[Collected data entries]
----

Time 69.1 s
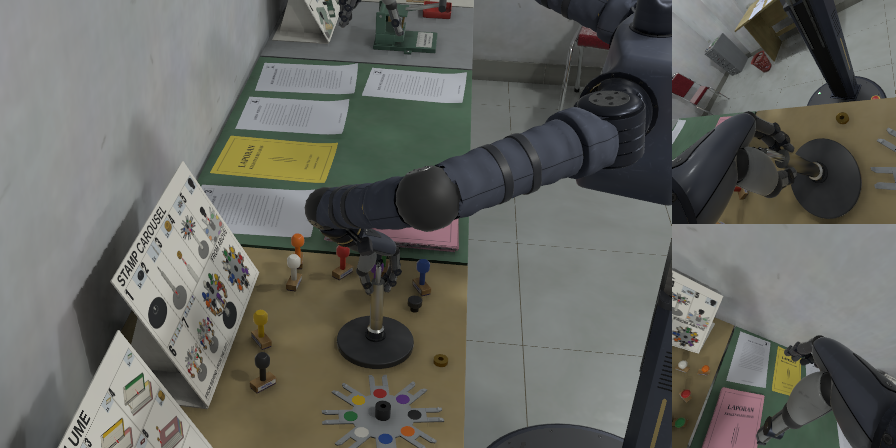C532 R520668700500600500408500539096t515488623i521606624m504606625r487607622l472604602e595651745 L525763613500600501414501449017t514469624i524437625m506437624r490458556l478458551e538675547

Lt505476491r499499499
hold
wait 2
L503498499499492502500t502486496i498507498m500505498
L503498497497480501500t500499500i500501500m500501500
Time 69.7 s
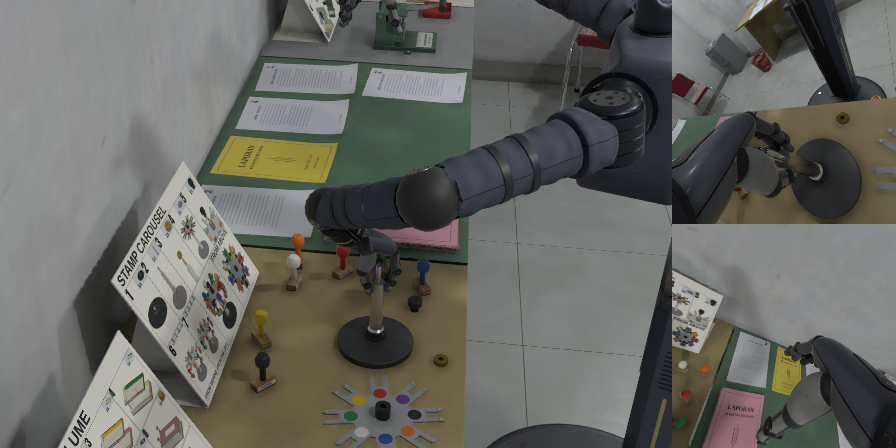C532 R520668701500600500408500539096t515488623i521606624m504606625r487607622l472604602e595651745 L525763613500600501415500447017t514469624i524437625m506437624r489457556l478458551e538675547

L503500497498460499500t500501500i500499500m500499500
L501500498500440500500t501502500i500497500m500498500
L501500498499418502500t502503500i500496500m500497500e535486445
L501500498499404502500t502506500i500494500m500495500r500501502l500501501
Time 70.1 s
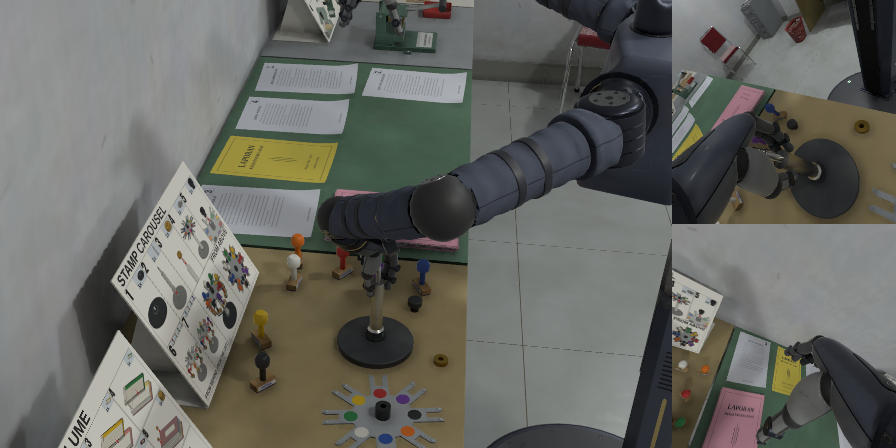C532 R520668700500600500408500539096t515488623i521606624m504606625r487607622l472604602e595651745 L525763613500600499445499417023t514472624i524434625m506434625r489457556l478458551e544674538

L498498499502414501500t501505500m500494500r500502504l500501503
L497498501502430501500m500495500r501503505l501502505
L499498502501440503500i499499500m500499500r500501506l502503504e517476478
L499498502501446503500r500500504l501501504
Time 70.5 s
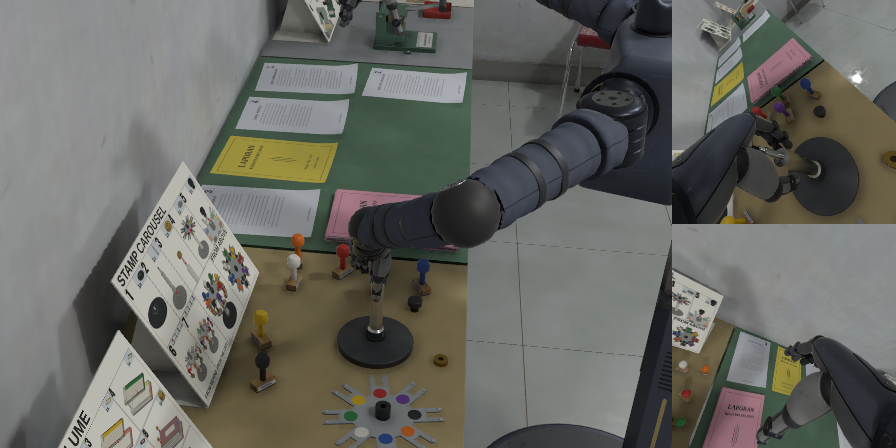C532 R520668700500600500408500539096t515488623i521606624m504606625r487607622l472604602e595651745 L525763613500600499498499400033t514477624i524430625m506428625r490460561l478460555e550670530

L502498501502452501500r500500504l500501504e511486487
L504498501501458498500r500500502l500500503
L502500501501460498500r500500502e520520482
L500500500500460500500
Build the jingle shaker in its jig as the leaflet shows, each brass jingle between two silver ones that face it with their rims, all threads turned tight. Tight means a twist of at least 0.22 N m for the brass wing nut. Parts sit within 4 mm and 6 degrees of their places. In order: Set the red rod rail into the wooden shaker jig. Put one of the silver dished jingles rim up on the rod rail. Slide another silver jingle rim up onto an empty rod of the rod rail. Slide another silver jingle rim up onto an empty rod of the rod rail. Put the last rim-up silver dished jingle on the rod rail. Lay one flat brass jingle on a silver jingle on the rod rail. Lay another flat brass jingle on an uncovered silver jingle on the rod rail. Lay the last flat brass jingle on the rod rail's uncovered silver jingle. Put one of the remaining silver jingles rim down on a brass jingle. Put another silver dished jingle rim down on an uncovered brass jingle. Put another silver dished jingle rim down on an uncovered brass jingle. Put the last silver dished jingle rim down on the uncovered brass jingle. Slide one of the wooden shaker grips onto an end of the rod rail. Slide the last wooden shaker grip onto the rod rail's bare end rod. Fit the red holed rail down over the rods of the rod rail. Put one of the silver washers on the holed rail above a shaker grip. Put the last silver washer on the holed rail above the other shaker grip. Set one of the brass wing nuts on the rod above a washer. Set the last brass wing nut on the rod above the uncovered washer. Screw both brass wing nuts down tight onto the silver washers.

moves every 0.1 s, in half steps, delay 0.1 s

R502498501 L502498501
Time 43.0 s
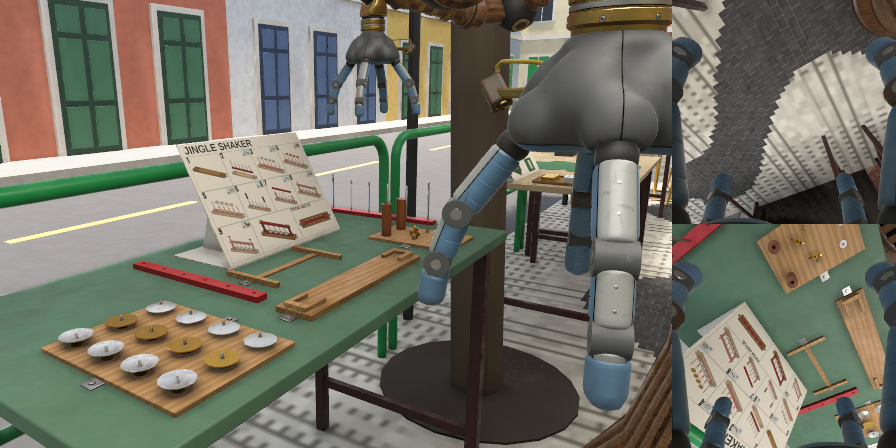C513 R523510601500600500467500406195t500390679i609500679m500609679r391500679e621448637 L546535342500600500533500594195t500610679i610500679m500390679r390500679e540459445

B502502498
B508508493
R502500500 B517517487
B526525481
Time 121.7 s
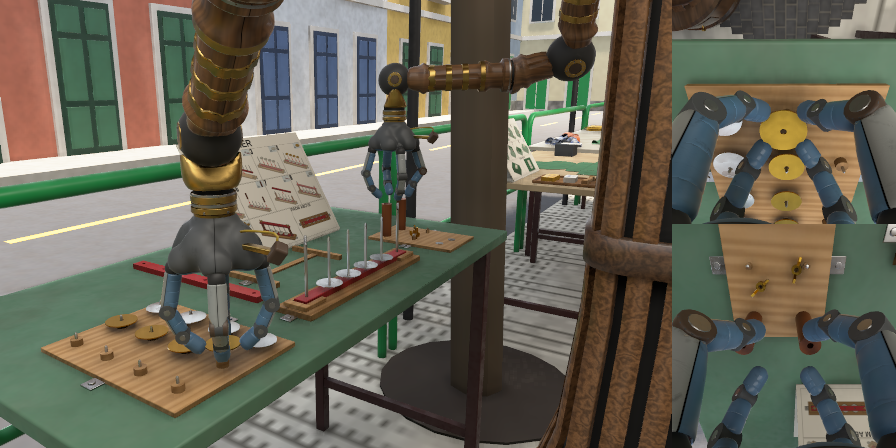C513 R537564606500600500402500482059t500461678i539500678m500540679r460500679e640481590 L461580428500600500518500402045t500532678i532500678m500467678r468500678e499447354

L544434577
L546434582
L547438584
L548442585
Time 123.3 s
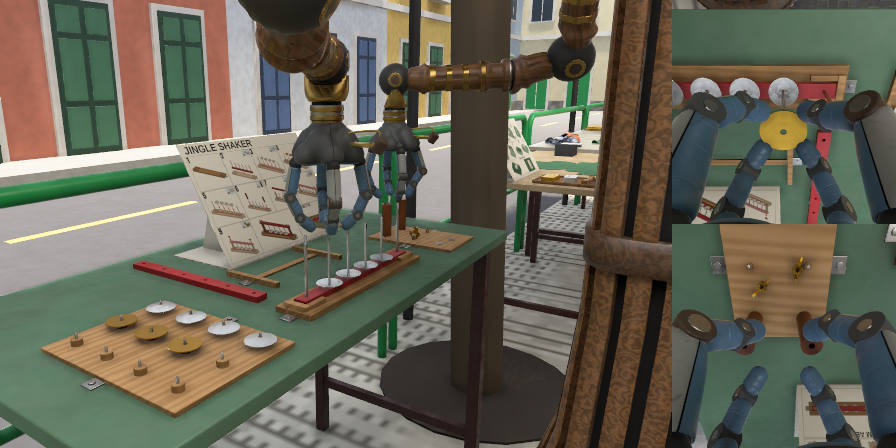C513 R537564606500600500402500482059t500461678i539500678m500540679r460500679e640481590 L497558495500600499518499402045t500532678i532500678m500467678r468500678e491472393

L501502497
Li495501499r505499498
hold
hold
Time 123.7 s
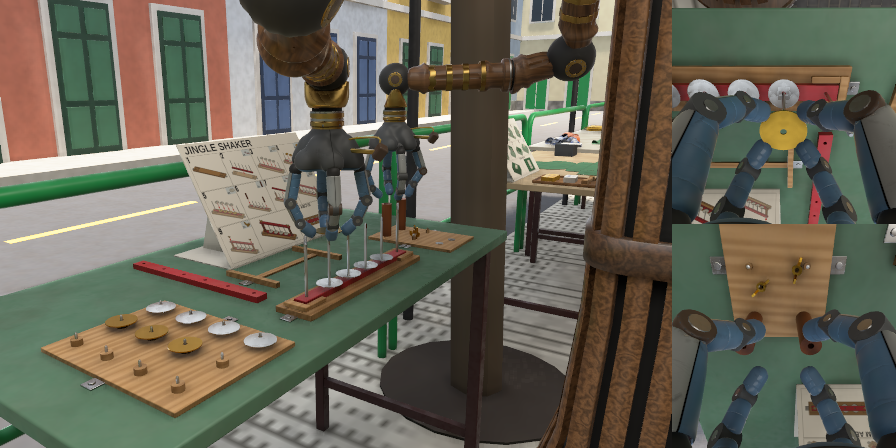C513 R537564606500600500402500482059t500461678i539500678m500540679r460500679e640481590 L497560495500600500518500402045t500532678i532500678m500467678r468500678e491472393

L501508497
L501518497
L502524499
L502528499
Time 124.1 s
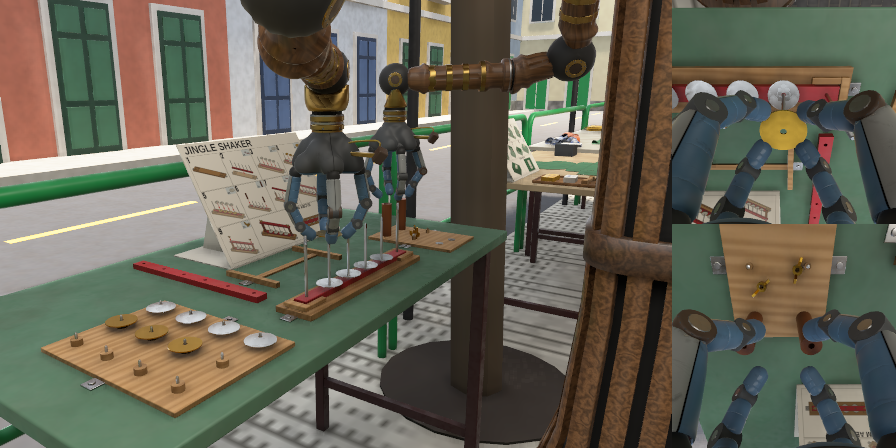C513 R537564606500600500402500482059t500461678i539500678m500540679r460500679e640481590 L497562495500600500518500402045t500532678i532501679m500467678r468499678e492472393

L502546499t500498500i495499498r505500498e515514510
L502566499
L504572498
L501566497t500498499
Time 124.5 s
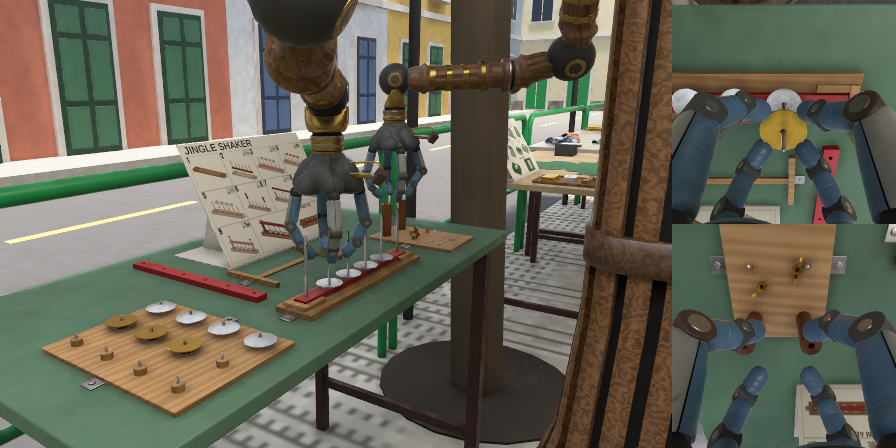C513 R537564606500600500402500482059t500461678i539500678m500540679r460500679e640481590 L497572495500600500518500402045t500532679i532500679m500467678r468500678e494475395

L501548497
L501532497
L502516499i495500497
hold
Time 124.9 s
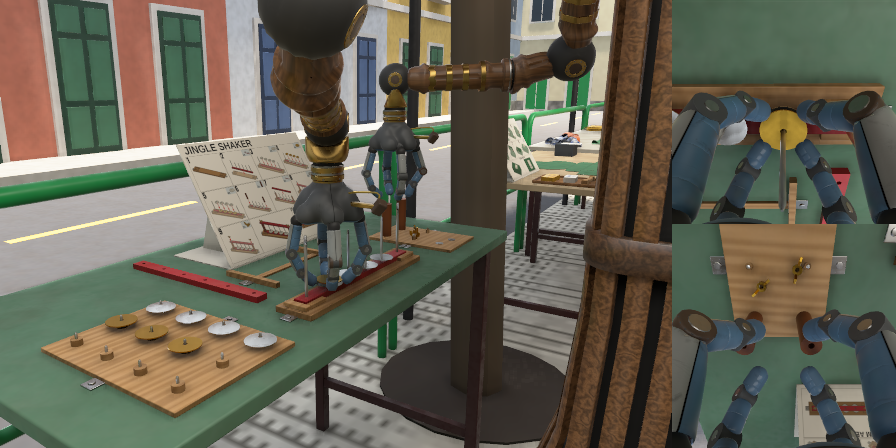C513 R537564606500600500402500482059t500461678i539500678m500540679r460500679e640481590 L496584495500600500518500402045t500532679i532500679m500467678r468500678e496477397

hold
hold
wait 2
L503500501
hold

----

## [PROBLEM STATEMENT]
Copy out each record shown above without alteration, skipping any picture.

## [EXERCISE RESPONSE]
Time 69.1 s
C532 R520668700500600500408500539096t515488623i521606624m504606625r487607622l472604602e595651745 L525763613500600501414501449017t514469624i524437625m506437624r490458556l478458551e538675547

Lt505476491r499499499
hold
wait 2
L503498499499492502500t502486496i498507498m500505498
L503498497497480501500t500499500i500501500m500501500
Time 69.7 s
C532 R520668701500600500408500539096t515488623i521606624m504606625r487607622l472604602e595651745 L525763613500600501415500447017t514469624i524437625m506437624r489457556l478458551e538675547

L503500497498460499500t500501500i500499500m500499500
L501500498500440500500t501502500i500497500m500498500
L501500498499418502500t502503500i500496500m500497500e535486445
L501500498499404502500t502506500i500494500m500495500r500501502l500501501
Time 70.1 s
C532 R520668700500600500408500539096t515488623i521606624m504606625r487607622l472604602e595651745 L525763613500600499445499417023t514472624i524434625m506434625r489457556l478458551e544674538

L498498499502414501500t501505500m500494500r500502504l500501503
L497498501502430501500m500495500r501503505l501502505
L499498502501440503500i499499500m500499500r500501506l502503504e517476478
L499498502501446503500r500500504l501501504
Time 70.5 s
C532 R520668700500600500408500539096t515488623i521606624m504606625r487607622l472604602e595651745 L525763613500600499498499400033t514477624i524430625m506428625r490460561l478460555e550670530

L502498501502452501500r500500504l500501504e511486487
L504498501501458498500r500500502l500500503
L502500501501460498500r500500502e520520482
L500500500500460500500
Build the jingle shaker in its jig as the leaflet shows, each brass jingle between two silver ones that face it with their rims, all threads turned tight. Tight means a twist of at least 0.22 N m for the brass wing nut. Parts sit within 4 mm and 6 degrees of their places. In order: Set the red rod rail into the wooden shaker jig. Put one of the silver dished jingles rim up on the rod rail. Slide another silver jingle rim up onto an empty rod of the rod rail. Slide another silver jingle rim up onto an empty rod of the rod rail. Put the last rim-up silver dished jingle on the rod rail. Lay one flat brass jingle on a silver jingle on the rod rail. Lay another flat brass jingle on an uncovered silver jingle on the rod rail. Lay the last flat brass jingle on the rod rail's uncovered silver jingle. Put one of the remaining silver jingles rim down on a brass jingle. Put another silver dished jingle rim down on an uncovered brass jingle. Put another silver dished jingle rim down on an uncovered brass jingle. Put the last silver dished jingle rim down on the uncovered brass jingle. Slide one of the wooden shaker grips onto an end of the rod rail. Slide the last wooden shaker grip onto the rod rail's bare end rod. Fit the red holed rail down over the rods of the rod rail. Put one of the silver washers on the holed rail above a shaker grip. Put the last silver washer on the holed rail above the other shaker grip. Set one of the brass wing nuts on the rod above a washer. Set the last brass wing nut on the rod above the uncovered washer. Screw both brass wing nuts down tight onto the silver washers.

moves every 0.1 s, in half steps, delay 0.1 s

R502498501 L502498501
Time 43.0 s
C513 R523510601500600500467500406195t500390679i609500679m500609679r391500679e621448637 L546535342500600500533500594195t500610679i610500679m500390679r390500679e540459445

B502502498
B508508493
R502500500 B517517487
B526525481
Time 121.7 s
C513 R537564606500600500402500482059t500461678i539500678m500540679r460500679e640481590 L461580428500600500518500402045t500532678i532500678m500467678r468500678e499447354

L544434577
L546434582
L547438584
L548442585
Time 123.3 s
C513 R537564606500600500402500482059t500461678i539500678m500540679r460500679e640481590 L497558495500600499518499402045t500532678i532500678m500467678r468500678e491472393

L501502497
Li495501499r505499498
hold
hold
Time 123.7 s
C513 R537564606500600500402500482059t500461678i539500678m500540679r460500679e640481590 L497560495500600500518500402045t500532678i532500678m500467678r468500678e491472393

L501508497
L501518497
L502524499
L502528499
Time 124.1 s
C513 R537564606500600500402500482059t500461678i539500678m500540679r460500679e640481590 L497562495500600500518500402045t500532678i532501679m500467678r468499678e492472393

L502546499t500498500i495499498r505500498e515514510
L502566499
L504572498
L501566497t500498499
Time 124.5 s
C513 R537564606500600500402500482059t500461678i539500678m500540679r460500679e640481590 L497572495500600500518500402045t500532679i532500679m500467678r468500678e494475395

L501548497
L501532497
L502516499i495500497
hold
Time 124.9 s
C513 R537564606500600500402500482059t500461678i539500678m500540679r460500679e640481590 L496584495500600500518500402045t500532679i532500679m500467678r468500678e496477397

hold
hold
wait 2
L503500501
hold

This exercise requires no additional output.